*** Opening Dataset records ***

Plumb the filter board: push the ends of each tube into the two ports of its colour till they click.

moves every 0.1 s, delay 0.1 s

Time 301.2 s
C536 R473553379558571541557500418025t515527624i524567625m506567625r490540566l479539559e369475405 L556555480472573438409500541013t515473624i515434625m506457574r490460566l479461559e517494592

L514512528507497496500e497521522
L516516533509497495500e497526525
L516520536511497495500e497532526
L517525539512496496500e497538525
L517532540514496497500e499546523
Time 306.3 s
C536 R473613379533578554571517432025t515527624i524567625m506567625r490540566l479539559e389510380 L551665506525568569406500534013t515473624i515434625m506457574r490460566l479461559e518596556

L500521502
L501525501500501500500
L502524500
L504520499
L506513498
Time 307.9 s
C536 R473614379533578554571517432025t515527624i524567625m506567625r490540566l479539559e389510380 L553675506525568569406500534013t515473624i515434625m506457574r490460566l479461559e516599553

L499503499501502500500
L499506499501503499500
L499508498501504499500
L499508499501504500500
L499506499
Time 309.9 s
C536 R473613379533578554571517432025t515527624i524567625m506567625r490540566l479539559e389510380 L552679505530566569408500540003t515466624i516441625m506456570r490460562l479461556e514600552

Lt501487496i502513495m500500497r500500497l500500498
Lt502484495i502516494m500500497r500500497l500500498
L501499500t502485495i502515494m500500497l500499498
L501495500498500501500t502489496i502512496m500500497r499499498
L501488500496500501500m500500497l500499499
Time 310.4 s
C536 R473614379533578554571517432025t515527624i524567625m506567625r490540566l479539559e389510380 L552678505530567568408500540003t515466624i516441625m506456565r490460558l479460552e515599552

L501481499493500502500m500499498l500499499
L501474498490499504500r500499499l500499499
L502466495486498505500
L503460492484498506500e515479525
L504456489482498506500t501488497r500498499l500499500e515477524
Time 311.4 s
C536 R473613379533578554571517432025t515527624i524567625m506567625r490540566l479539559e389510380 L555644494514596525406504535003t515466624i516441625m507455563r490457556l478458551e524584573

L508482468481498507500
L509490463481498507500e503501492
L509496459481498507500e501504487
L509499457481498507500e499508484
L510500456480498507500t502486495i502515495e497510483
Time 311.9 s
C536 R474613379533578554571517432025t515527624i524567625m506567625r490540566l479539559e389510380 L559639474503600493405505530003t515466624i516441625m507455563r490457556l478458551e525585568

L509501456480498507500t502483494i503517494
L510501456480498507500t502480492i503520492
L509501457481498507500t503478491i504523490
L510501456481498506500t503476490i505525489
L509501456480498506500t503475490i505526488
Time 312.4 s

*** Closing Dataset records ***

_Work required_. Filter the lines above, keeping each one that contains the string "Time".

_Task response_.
Time 301.2 s
Time 306.3 s
Time 307.9 s
Time 309.9 s
Time 310.4 s
Time 311.4 s
Time 311.9 s
Time 312.4 s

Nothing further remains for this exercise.